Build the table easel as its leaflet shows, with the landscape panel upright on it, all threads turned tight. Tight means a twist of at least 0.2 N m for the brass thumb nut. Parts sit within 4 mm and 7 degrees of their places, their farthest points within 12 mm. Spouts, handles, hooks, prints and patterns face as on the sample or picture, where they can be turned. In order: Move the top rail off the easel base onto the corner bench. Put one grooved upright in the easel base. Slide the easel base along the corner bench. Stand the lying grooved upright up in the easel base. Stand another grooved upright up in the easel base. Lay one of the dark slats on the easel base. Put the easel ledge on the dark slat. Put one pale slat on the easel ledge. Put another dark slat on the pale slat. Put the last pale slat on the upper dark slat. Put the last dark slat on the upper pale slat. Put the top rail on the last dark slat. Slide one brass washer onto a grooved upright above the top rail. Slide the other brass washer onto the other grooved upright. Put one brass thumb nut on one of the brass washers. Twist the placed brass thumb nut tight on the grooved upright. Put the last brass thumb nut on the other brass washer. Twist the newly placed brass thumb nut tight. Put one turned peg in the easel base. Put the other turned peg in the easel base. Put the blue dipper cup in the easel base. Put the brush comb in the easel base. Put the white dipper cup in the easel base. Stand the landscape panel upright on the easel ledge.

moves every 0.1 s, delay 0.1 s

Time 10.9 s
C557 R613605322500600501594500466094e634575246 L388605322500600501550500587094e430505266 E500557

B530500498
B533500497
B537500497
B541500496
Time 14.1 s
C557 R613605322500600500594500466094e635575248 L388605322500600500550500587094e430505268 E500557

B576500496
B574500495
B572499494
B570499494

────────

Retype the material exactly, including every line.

Build the table easel as its leaflet shows, with the landscape panel upright on it, all threads turned tight. Tight means a twist of at least 0.2 N m for the brass thumb nut. Parts sit within 4 mm and 7 degrees of their places, their farthest points within 12 mm. Spouts, handles, hooks, prints and patterns face as on the sample or picture, where they can be turned. In order: Move the top rail off the easel base onto the corner bench. Put one grooved upright in the easel base. Slide the easel base along the corner bench. Stand the lying grooved upright up in the easel base. Stand another grooved upright up in the easel base. Lay one of the dark slats on the easel base. Put the easel ledge on the dark slat. Put one pale slat on the easel ledge. Put another dark slat on the pale slat. Put the last pale slat on the upper dark slat. Put the last dark slat on the upper pale slat. Put the top rail on the last dark slat. Slide one brass washer onto a grooved upright above the top rail. Slide the other brass washer onto the other grooved upright. Put one brass thumb nut on one of the brass washers. Twist the placed brass thumb nut tight on the grooved upright. Put the last brass thumb nut on the other brass washer. Twist the newly placed brass thumb nut tight. Put one turned peg in the easel base. Put the other turned peg in the easel base. Put the blue dipper cup in the easel base. Put the brush comb in the easel base. Put the white dipper cup in the easel base. Stand the landscape panel upright on the easel ledge.

moves every 0.1 s, delay 0.1 s

Time 10.9 s
C557 R613605322500600501594500466094e634575246 L388605322500600501550500587094e430505266 E500557

B530500498
B533500497
B537500497
B541500496
Time 14.1 s
C557 R613605322500600500594500466094e635575248 L388605322500600500550500587094e430505268 E500557

B576500496
B574500495
B572499494
B570499494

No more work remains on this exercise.